Dec. 19, 2017 By Tara Law
A bill requiring the MTA and the New York City Transit Authority to study lead levels on aboveground subway stations whenever renovations are made was signed into law Monday.
The new law requires the MTA to assess the lead paint levels whenever it renovates or repaints an elevated station to determine whether that station is in compliance with state and federal laws and regulations.
If the lead levels are found to be high—including on the tracks and surrounding trestles–the MTA must recommend how those levels can be reduced and assess the cost of such measures.
Governor Andrew Cuomo signed the bill, which State Senator Jose Peralta (D-East Elmhurst) and Assemblymember Jeffrey Dinowtiz (D- Bronx) sponsored and passed through their respective chambers in June.

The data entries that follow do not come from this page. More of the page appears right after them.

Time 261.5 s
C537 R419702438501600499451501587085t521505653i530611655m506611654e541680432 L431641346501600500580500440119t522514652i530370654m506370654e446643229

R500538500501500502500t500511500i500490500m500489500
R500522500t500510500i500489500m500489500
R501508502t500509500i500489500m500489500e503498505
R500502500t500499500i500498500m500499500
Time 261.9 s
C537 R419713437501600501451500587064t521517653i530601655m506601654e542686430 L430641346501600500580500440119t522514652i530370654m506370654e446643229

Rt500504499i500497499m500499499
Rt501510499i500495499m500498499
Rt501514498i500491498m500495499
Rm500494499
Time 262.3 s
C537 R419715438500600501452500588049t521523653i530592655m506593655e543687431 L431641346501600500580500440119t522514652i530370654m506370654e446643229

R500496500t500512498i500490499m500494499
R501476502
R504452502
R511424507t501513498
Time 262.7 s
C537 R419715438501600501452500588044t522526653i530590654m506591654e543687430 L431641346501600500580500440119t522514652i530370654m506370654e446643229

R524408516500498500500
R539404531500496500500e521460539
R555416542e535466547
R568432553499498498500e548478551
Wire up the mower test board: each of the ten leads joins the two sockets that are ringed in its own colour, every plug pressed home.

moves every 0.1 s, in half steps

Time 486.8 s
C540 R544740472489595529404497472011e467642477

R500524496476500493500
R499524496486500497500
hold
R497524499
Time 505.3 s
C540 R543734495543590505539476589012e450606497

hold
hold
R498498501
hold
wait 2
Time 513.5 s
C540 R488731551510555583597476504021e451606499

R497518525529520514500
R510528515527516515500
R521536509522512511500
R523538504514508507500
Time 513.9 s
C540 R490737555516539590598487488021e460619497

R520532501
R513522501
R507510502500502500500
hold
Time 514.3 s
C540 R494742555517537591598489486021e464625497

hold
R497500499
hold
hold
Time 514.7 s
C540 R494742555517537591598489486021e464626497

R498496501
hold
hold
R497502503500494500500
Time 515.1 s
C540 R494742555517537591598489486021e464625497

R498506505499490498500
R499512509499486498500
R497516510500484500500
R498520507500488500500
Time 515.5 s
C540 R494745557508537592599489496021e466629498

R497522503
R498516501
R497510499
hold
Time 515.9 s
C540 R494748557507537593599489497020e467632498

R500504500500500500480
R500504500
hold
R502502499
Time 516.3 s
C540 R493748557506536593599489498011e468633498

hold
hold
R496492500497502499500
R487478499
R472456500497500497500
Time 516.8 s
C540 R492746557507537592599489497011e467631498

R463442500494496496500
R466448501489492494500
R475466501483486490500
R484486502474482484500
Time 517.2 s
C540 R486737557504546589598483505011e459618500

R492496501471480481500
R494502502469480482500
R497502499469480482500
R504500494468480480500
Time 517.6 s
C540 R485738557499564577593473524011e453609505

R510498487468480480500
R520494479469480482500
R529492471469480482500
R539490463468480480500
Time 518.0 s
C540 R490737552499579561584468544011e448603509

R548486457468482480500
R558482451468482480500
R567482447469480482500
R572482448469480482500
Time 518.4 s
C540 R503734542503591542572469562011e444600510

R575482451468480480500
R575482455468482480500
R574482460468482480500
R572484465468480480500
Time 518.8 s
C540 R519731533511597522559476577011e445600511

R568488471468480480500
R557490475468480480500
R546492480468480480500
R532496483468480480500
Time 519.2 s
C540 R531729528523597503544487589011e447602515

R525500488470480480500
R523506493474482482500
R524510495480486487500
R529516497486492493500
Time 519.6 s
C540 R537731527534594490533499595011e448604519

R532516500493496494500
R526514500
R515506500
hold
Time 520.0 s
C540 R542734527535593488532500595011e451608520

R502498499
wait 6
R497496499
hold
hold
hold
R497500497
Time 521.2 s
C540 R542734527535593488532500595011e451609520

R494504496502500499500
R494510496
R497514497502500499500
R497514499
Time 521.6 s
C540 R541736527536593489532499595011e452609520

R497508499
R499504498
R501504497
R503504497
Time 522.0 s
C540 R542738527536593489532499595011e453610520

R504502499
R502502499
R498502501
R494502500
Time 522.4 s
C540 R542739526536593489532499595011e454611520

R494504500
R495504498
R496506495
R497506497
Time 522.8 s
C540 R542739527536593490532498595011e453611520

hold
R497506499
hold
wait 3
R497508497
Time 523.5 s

The studies will be conducted in cooperation with the Department of Environmental Conservation and the Department of Health.
“New Yorkers will feel safer knowing that dangerous lead paint levels in the subway system will be dealt with from now on,” Peralta said in a statement. “For too long, lead paint chips have been falling onto the streets.”
Peralta said that new law comes at a good time, since the MTA is about to repaint the elevated tracks on the 7 line.
The legislation was prompted by a report published by International Union of Painters that found that paint chips falling from the 7 train tracks at the 52nd Street station contained 224,000 parts per million of lead paint— more than 40 times the legal threshold.